Comme promis à Profdisaster, voici le récit de quelques rêves, faits il y a plus ou moins longtemps, suffisamment marquants pour que je puisse les retranscrire assez fidèlement une fois réveillé : 

1. Je suis emprisonné pour une escroquerie. Une affaire peu claire où je ne suis ni vraiment coupable ni totalement innocent. Quelqu’un me fait visiter. Je redoute d’avoir des compagnons de cellules qui ne me conviennent pas. Mais je suis rassuré quand je constate qu’ils sont là pour des faits similaires aux miens et qu’ils n’ont pas l’air de voyous. De plus les murs sont couverts d’étagères pleines de livres. Mon guide continue à me présenter la prison : douche à telle heure, chaussures à cirer à telle autre…Je lui demande quand passe l’avocat car je compte bien sortir le plus tôt possible. Il me répond : « L’avocat, c’est le lundi après-midi. » 

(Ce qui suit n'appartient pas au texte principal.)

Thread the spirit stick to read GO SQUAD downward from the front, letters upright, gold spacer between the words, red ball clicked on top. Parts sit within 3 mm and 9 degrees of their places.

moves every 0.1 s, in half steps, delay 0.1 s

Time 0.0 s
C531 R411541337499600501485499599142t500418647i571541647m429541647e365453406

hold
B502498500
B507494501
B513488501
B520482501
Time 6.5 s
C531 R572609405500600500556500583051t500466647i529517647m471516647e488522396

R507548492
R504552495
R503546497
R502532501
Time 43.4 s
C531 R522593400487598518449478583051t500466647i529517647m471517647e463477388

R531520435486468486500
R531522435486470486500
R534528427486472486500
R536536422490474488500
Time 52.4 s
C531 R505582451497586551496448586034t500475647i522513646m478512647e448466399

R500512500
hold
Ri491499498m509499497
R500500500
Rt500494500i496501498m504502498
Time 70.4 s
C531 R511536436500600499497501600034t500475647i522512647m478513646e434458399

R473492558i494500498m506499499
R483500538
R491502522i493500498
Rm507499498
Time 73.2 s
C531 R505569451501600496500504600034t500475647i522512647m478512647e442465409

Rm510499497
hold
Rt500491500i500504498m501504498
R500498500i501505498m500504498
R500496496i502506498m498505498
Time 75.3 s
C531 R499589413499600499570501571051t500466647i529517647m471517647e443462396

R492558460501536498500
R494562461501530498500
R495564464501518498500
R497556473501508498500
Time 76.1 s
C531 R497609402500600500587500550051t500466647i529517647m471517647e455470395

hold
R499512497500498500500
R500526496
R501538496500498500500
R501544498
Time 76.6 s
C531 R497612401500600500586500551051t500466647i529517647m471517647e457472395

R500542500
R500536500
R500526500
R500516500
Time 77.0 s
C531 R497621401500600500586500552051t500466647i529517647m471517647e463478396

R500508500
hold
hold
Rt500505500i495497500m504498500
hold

2. Je suis policier à Dallas et je suis mêlé au complot qui vise à assassiner Kennedy. Le jour de l’attentat je dois retenir un policier qui par sa présence à un certain endroit risquerait de faire échouer l’attentat. Je marche vers ce policier en uniforme qui va monter dans sa voiture, dont il a déjà ouvert la portière, garée devant un haut grillage. Je lui parle pour gagner du temps et il m’écoute. Puis à sa place il y a un surfer avec short, chemise hawaïenne et une planche sur le toit. Soudain une gigantesque chouette blanche avec des yeux immenses tombe du ciel en tournoyant. Je dis : « Ce n’est pas possible, les harfangs ne vivent pas au Texas mais beaucoup plus au Nord. » Le ciel se couvre de nués d’oiseaux qui volent toutes de gauche à droite. Je continue : « Ils viennent de l’Ouest, quelque chose de grave doit les effrayer. » Bientôt le soleil s’assombrit et je suis plongé dans le noir. La voix d’une adolescente me dit : « Qu’est qui va se passer maintenant ? » Je lui réponds «  Rien, c’est fini. » Elle continue : « Oui, mais après ? » Je dis : « Tu n’as pas compris, c’est fini. Il n’y a rien après. » 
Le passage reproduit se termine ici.